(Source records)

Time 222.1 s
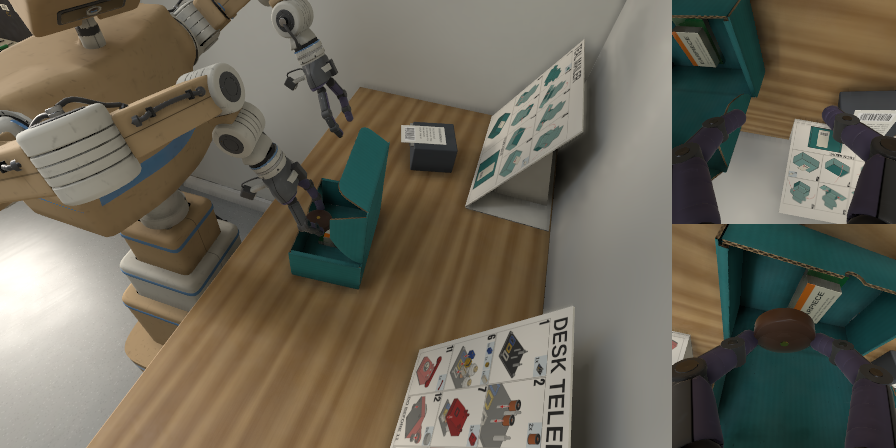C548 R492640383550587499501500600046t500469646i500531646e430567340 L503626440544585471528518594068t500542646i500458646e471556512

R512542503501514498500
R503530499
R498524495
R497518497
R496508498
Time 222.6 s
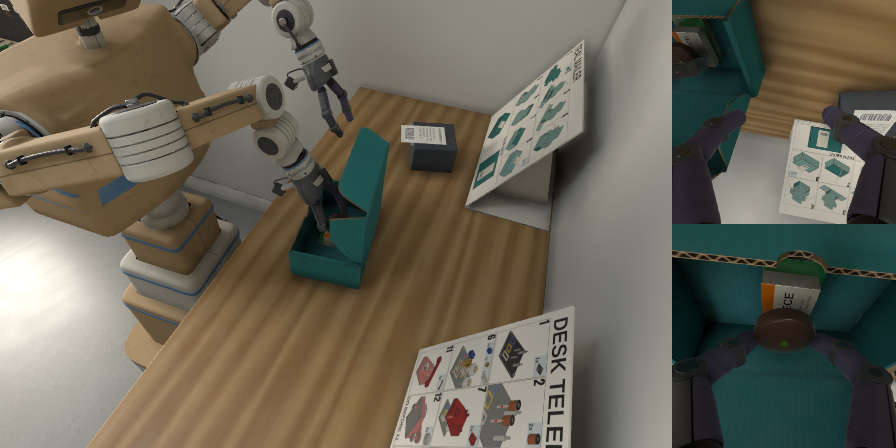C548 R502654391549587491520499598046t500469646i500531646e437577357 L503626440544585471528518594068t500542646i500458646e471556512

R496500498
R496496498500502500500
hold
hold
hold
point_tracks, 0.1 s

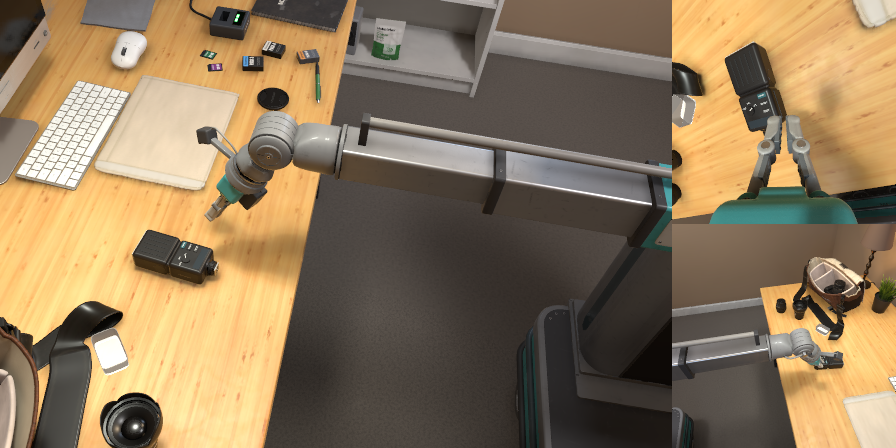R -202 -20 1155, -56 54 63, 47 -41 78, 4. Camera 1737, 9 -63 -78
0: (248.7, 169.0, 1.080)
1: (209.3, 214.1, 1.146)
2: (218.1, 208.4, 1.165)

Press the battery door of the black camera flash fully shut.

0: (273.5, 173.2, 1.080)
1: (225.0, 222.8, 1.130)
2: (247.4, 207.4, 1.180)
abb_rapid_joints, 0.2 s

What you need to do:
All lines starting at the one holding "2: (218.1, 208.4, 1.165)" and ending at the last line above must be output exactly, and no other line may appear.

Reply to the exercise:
2: (218.1, 208.4, 1.165)

Press the battery door of the black camera flash fully shut.

0: (273.5, 173.2, 1.080)
1: (225.0, 222.8, 1.130)
2: (247.4, 207.4, 1.180)
abb_rapid_joints, 0.2 s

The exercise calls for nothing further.